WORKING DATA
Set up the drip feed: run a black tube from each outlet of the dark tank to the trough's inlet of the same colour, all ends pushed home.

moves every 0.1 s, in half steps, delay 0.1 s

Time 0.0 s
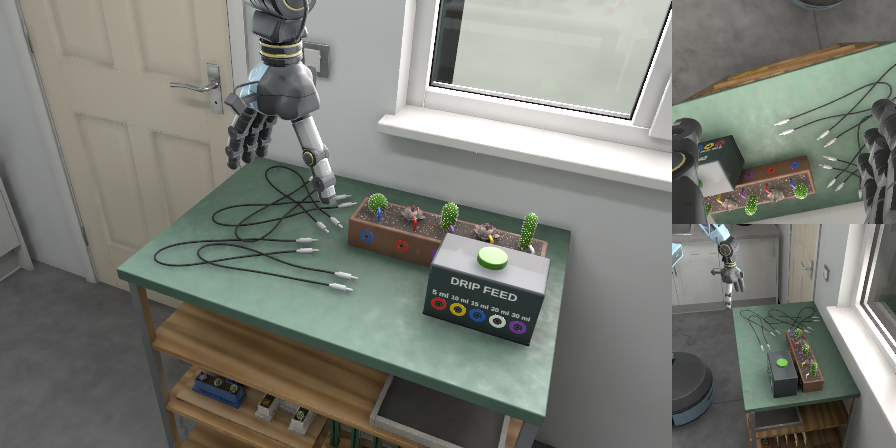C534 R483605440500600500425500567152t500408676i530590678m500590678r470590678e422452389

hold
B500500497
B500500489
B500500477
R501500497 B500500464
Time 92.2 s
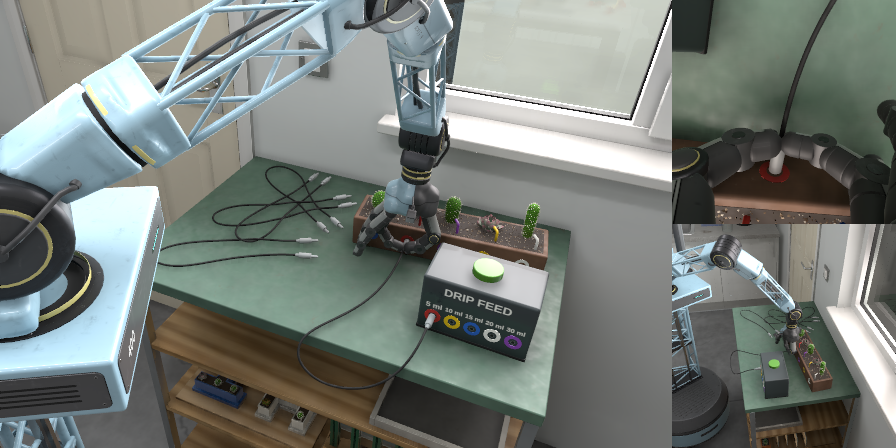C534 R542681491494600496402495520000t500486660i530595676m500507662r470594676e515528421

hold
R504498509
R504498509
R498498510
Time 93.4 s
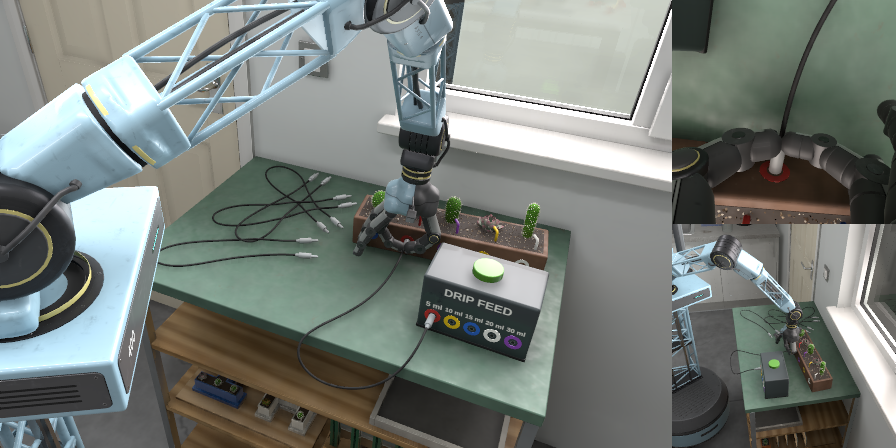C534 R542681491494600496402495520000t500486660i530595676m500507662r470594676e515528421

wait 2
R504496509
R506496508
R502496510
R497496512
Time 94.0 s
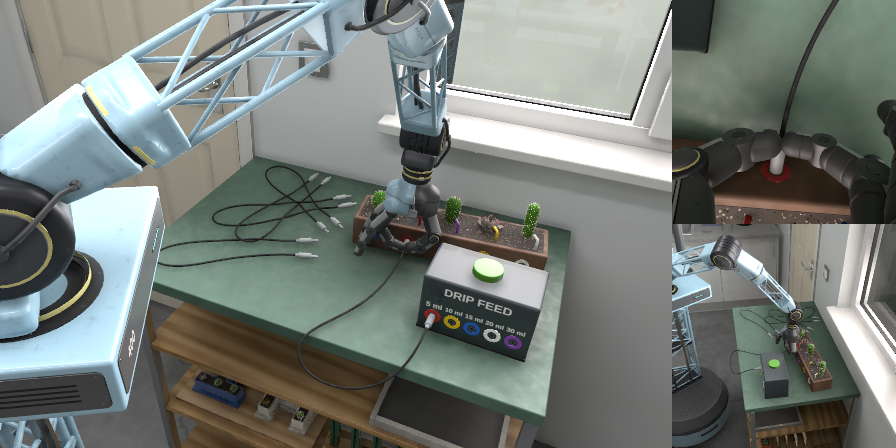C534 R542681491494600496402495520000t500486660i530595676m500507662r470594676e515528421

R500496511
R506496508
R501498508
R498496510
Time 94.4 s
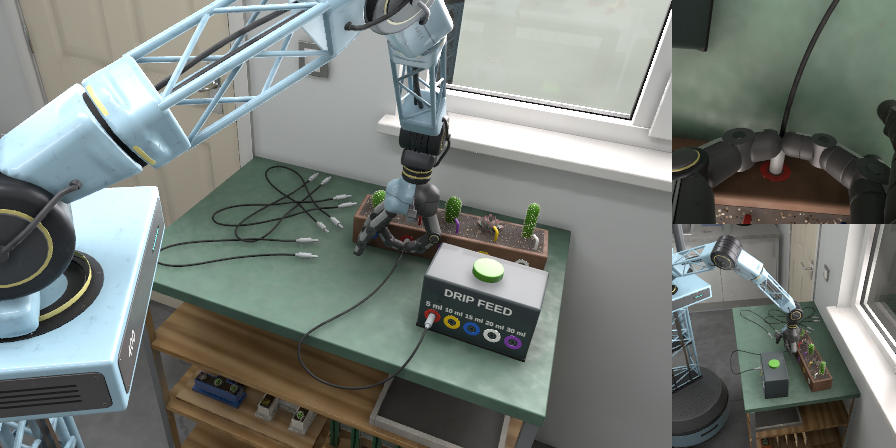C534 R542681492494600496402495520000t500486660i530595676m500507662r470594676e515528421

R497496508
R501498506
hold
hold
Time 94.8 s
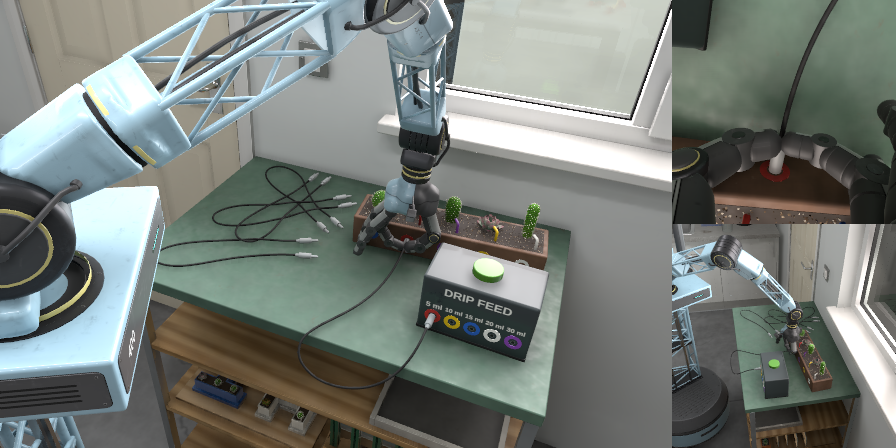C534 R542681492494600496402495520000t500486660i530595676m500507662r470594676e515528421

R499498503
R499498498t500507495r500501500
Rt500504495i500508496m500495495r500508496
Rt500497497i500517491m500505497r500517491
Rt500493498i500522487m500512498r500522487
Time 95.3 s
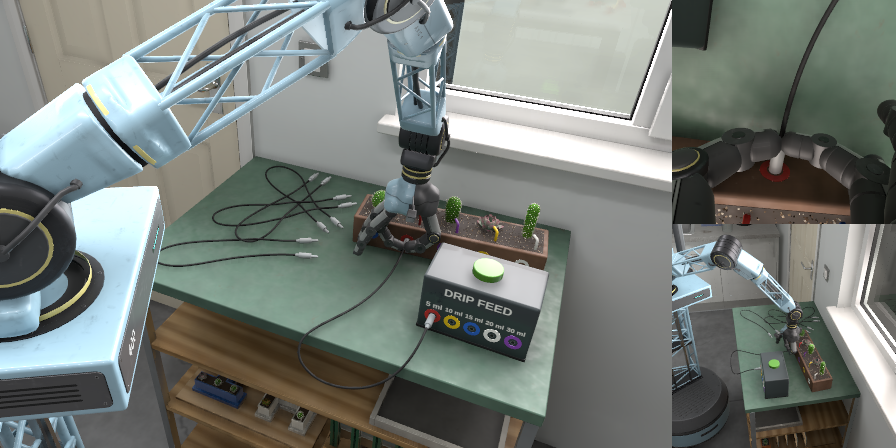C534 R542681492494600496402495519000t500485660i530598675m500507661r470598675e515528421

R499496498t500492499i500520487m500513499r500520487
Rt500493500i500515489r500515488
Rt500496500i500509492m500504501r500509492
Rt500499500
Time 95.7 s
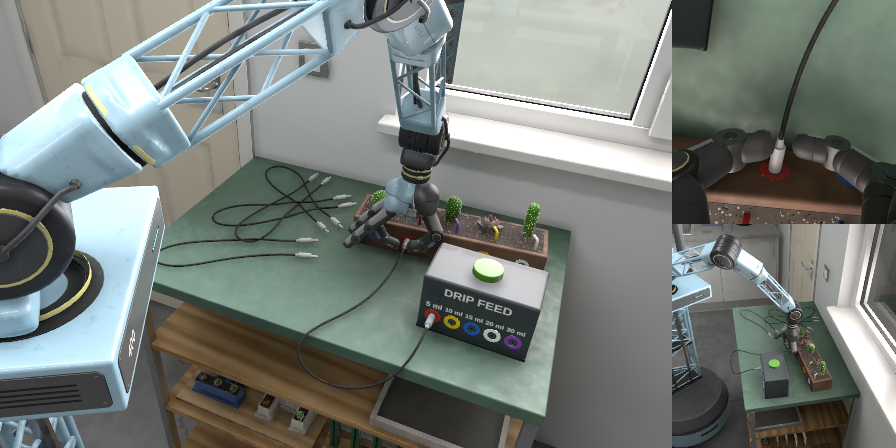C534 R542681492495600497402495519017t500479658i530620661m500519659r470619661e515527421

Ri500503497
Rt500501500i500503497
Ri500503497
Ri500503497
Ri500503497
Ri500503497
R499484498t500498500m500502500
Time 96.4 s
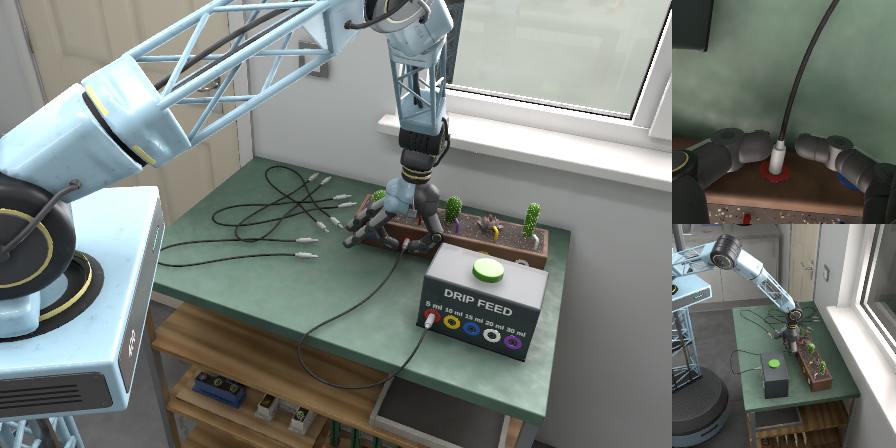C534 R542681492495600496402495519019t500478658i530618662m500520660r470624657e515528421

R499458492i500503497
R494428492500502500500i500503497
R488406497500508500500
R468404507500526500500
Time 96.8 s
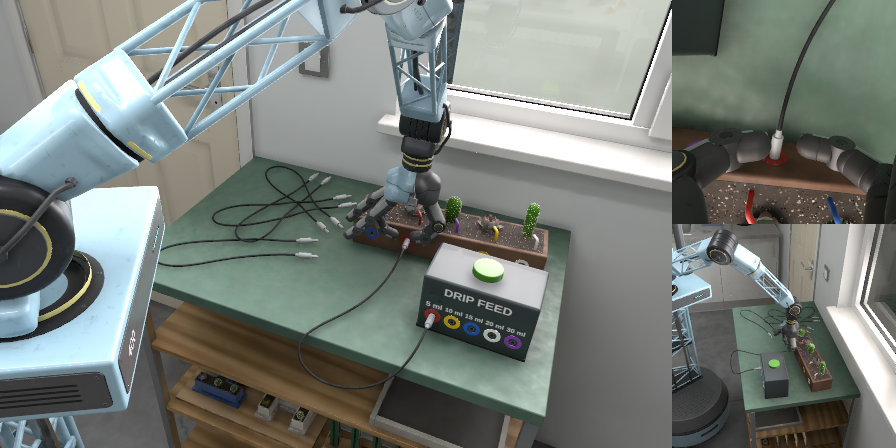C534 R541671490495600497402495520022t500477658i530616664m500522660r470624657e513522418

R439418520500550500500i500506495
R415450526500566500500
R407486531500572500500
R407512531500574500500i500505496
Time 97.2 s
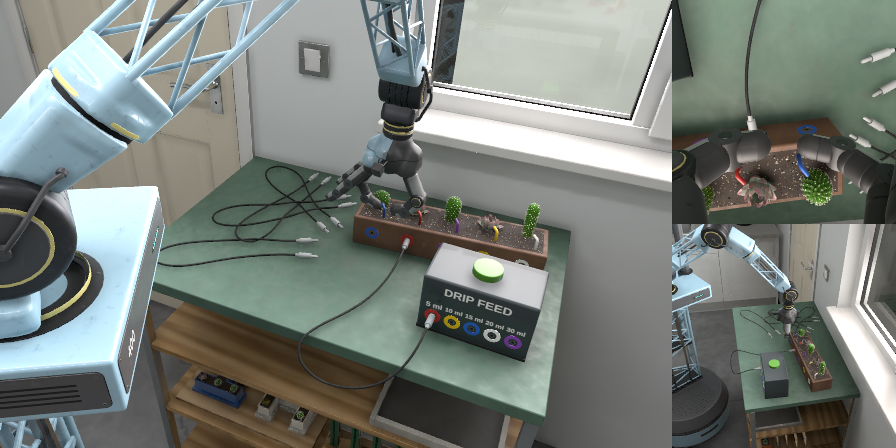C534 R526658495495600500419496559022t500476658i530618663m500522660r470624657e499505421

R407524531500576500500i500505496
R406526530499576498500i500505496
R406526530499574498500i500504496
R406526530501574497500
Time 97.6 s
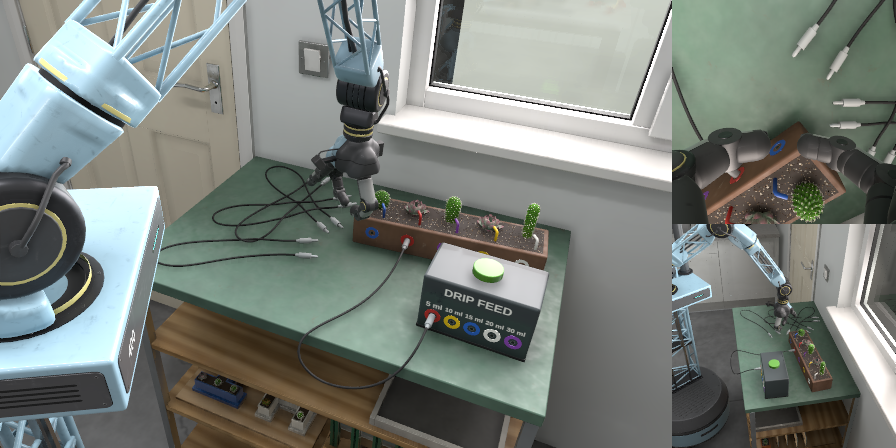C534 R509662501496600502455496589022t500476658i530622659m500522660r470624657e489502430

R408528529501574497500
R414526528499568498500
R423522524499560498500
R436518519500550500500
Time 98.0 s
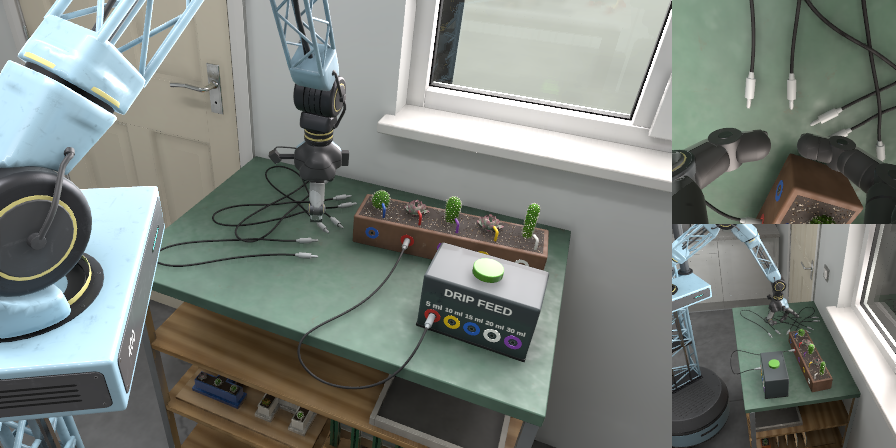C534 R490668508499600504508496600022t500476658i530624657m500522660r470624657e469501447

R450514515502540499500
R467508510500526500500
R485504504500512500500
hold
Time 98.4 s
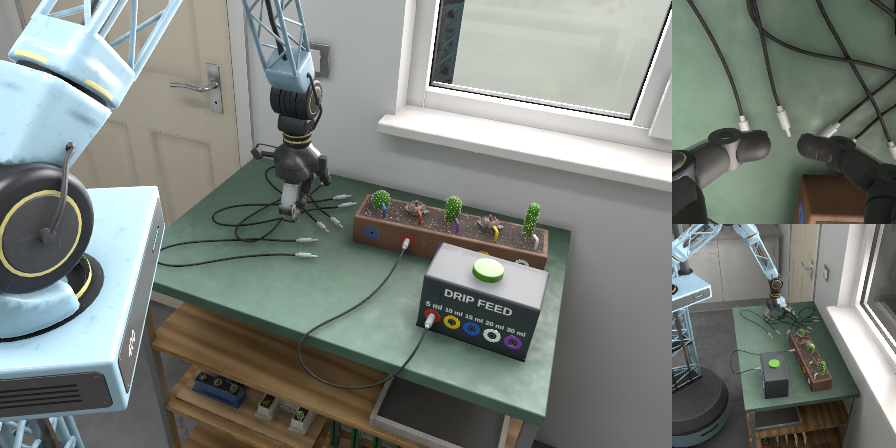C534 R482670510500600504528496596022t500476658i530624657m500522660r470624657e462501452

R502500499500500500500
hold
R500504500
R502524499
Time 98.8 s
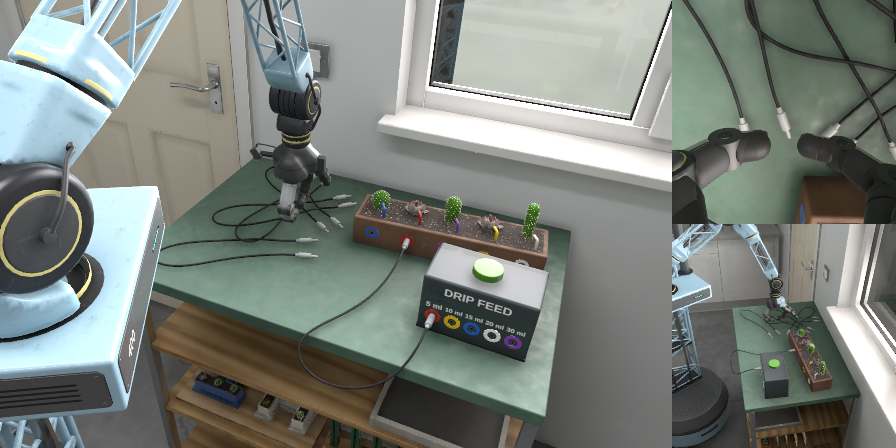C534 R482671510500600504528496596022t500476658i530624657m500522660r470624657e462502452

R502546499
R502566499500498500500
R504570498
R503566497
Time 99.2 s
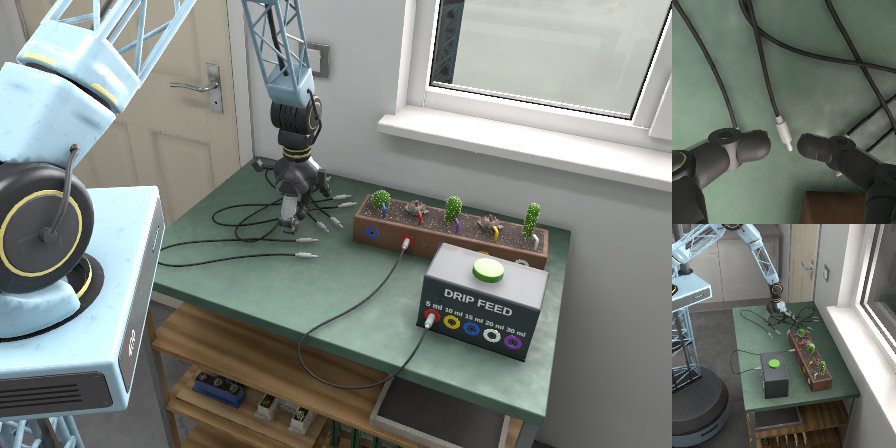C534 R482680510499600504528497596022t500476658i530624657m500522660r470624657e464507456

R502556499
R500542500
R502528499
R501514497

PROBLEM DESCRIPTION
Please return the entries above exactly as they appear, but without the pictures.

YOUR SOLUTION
Set up the drip feed: run a black tube from each outlet of the dark tank to the trough's inlet of the same colour, all ends pushed home.

moves every 0.1 s, in half steps, delay 0.1 s

Time 0.0 s
C534 R483605440500600500425500567152t500408676i530590678m500590678r470590678e422452389

hold
B500500497
B500500489
B500500477
R501500497 B500500464
Time 92.2 s
C534 R542681491494600496402495520000t500486660i530595676m500507662r470594676e515528421

hold
R504498509
R504498509
R498498510
Time 93.4 s
C534 R542681491494600496402495520000t500486660i530595676m500507662r470594676e515528421

wait 2
R504496509
R506496508
R502496510
R497496512
Time 94.0 s
C534 R542681491494600496402495520000t500486660i530595676m500507662r470594676e515528421

R500496511
R506496508
R501498508
R498496510
Time 94.4 s
C534 R542681492494600496402495520000t500486660i530595676m500507662r470594676e515528421

R497496508
R501498506
hold
hold
Time 94.8 s
C534 R542681492494600496402495520000t500486660i530595676m500507662r470594676e515528421

R499498503
R499498498t500507495r500501500
Rt500504495i500508496m500495495r500508496
Rt500497497i500517491m500505497r500517491
Rt500493498i500522487m500512498r500522487
Time 95.3 s
C534 R542681492494600496402495519000t500485660i530598675m500507661r470598675e515528421

R499496498t500492499i500520487m500513499r500520487
Rt500493500i500515489r500515488
Rt500496500i500509492m500504501r500509492
Rt500499500
Time 95.7 s
C534 R542681492495600497402495519017t500479658i530620661m500519659r470619661e515527421

Ri500503497
Rt500501500i500503497
Ri500503497
Ri500503497
Ri500503497
Ri500503497
R499484498t500498500m500502500
Time 96.4 s
C534 R542681492495600496402495519019t500478658i530618662m500520660r470624657e515528421

R499458492i500503497
R494428492500502500500i500503497
R488406497500508500500
R468404507500526500500
Time 96.8 s
C534 R541671490495600497402495520022t500477658i530616664m500522660r470624657e513522418

R439418520500550500500i500506495
R415450526500566500500
R407486531500572500500
R407512531500574500500i500505496
Time 97.2 s
C534 R526658495495600500419496559022t500476658i530618663m500522660r470624657e499505421

R407524531500576500500i500505496
R406526530499576498500i500505496
R406526530499574498500i500504496
R406526530501574497500
Time 97.6 s
C534 R509662501496600502455496589022t500476658i530622659m500522660r470624657e489502430

R408528529501574497500
R414526528499568498500
R423522524499560498500
R436518519500550500500
Time 98.0 s
C534 R490668508499600504508496600022t500476658i530624657m500522660r470624657e469501447

R450514515502540499500
R467508510500526500500
R485504504500512500500
hold
Time 98.4 s
C534 R482670510500600504528496596022t500476658i530624657m500522660r470624657e462501452

R502500499500500500500
hold
R500504500
R502524499
Time 98.8 s
C534 R482671510500600504528496596022t500476658i530624657m500522660r470624657e462502452

R502546499
R502566499500498500500
R504570498
R503566497
Time 99.2 s
C534 R482680510499600504528497596022t500476658i530624657m500522660r470624657e464507456

R502556499
R500542500
R502528499
R501514497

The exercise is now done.